Index funds continue to make investing cheaper and easier than ever, he says. For investors in these low-cost, autopilot portfolios that dispense with stock pickers and passively replicate the holdings of a broad basket of stocks or bonds, the best is yet to be.
Here's the problem:
Until now, index funds have had an Achilles' heel. One factor that makes indexing "a horrendous idea," the renowned value investor Seth Klarman of Baupost Group argued earlier this year, is that hedge funds and others have long beaten the index funds to the punch on trades that the autopilot portfolios are forced to make.Here's a solution:
New "investable" indexes, forthcoming early next year from the Center for Research in Security Prices at the University of Chicago, or CRSP, could reduce compulsory trading for any index funds that adopt them as a benchmark. Funds that trade less should have lower brokerage costs, lower tax bills and higher net returns. Better yet, it should be harder for outsiders to "front run" these improved indexes.Here's how it works:
Consider an index fund that specializes in small stocks. If the shares of a little company in the fund take off, then the stock won't be small anymore—and the fund will have to sell it. Likewise, the firms that compile market benchmarks periodically add or delete stocks, forcing index funds to buy everything that is added and to sell everything that is deleted.
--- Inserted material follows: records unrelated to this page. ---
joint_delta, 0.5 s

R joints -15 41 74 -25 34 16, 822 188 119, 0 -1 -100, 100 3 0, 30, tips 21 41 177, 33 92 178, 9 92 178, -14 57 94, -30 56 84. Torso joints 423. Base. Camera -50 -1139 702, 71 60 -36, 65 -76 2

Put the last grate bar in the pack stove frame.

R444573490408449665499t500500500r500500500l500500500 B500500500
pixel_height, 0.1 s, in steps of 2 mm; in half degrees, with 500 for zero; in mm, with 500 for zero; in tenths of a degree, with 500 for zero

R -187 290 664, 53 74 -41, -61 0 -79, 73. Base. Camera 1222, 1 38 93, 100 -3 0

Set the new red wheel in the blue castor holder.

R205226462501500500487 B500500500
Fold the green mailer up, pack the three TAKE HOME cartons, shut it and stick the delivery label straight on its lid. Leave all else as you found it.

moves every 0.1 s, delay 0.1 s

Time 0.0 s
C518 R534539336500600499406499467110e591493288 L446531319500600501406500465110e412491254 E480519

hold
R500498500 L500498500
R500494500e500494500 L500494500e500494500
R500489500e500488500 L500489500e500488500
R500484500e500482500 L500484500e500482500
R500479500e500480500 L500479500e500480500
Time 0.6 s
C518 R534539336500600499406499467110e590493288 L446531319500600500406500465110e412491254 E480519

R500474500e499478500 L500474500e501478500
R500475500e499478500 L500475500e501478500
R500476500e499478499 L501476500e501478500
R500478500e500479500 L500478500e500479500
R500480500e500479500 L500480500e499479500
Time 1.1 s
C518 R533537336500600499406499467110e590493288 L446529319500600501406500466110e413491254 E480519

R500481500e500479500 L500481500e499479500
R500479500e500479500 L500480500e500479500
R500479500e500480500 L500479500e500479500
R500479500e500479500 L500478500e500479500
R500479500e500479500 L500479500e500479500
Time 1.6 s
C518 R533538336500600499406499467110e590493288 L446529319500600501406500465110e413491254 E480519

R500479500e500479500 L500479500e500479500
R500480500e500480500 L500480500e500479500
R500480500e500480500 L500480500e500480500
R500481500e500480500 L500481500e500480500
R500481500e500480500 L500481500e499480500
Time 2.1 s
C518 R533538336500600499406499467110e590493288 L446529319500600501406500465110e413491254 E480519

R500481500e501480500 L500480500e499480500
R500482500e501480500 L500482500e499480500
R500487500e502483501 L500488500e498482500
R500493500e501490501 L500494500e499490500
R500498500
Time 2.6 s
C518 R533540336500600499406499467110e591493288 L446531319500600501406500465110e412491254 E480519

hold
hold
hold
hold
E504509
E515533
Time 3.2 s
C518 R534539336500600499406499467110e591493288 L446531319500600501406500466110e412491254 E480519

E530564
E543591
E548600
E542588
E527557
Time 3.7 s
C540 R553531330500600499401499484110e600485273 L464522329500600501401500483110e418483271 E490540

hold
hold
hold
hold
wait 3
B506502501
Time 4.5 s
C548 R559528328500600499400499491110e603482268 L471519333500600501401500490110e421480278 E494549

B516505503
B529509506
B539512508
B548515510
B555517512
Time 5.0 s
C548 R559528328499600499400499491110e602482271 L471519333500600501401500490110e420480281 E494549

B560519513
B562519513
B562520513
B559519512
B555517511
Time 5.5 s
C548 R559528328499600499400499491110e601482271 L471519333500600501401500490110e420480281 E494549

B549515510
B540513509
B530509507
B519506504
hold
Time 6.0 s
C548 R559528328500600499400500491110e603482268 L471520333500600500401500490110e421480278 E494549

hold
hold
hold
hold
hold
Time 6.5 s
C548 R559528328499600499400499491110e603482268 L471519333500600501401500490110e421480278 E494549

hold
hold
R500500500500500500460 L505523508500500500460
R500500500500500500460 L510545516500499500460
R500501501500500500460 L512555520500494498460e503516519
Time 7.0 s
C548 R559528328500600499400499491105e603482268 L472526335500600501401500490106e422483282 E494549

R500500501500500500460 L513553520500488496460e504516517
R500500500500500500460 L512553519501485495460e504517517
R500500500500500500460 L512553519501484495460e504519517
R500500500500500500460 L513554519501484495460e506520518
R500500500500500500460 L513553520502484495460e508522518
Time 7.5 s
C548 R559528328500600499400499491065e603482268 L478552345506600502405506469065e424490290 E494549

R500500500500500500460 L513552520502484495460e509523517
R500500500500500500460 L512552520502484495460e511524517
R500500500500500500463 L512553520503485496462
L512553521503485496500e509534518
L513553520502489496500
CRSP's new family of indexes will tackle the poaching problem in several ways, says Lubos Pastor, a University of Chicago finance professor who helped design them. The boundaries between small, medium and large stocks will be set as proportions of the value of the total market, rather than as fixed dollar amounts or as an unchanging number of companies. Stocks will be "partially weighted," or shared, across different size indexes—so, as a company grows or shrinks, it doesn't have to be added or eliminated in one fell swoop. Any additions or deletions will be made in "packets," or gradual steps over time, and the days on which the substitutions take effect will be randomized.